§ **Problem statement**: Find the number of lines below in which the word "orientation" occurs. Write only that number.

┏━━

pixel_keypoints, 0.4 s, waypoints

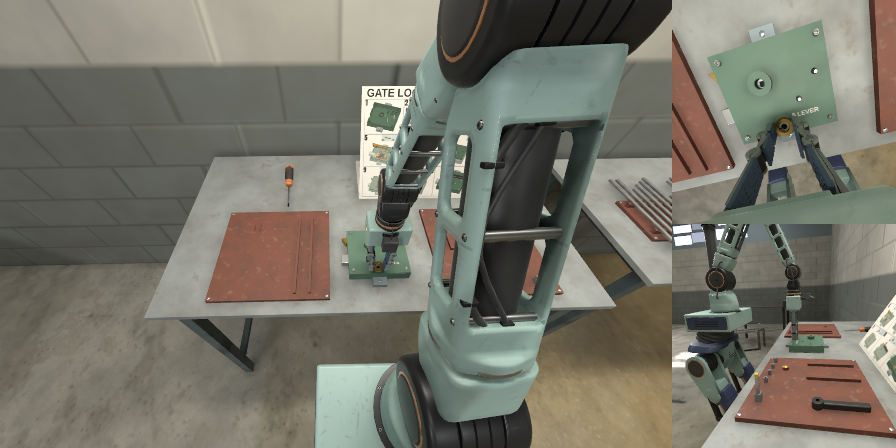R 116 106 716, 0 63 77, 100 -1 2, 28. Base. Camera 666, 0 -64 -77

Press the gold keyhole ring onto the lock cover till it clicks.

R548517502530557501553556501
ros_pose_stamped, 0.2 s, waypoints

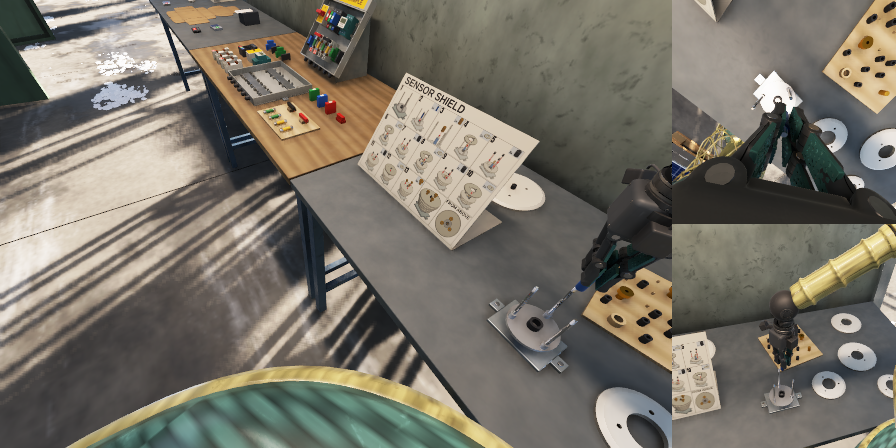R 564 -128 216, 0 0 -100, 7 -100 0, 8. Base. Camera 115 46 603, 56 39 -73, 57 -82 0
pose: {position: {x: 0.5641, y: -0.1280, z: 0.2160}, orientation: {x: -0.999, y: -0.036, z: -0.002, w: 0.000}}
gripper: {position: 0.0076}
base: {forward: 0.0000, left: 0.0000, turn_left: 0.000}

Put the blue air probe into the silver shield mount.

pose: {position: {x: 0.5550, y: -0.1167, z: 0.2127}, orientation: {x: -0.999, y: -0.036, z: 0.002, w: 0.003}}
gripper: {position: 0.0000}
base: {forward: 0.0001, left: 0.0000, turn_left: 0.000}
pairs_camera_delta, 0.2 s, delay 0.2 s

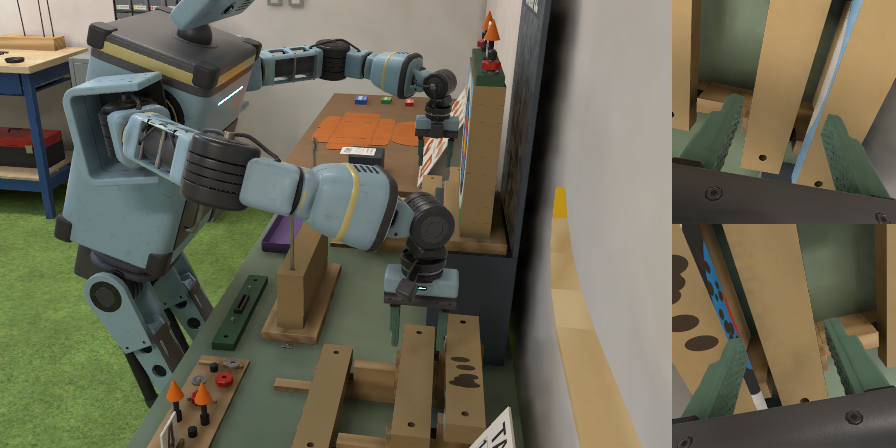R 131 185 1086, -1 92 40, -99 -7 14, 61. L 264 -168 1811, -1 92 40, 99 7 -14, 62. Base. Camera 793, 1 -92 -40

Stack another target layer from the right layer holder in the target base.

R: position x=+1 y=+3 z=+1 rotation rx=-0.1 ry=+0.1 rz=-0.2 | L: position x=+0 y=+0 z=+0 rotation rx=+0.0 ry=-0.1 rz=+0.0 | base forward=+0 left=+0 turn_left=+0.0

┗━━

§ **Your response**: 2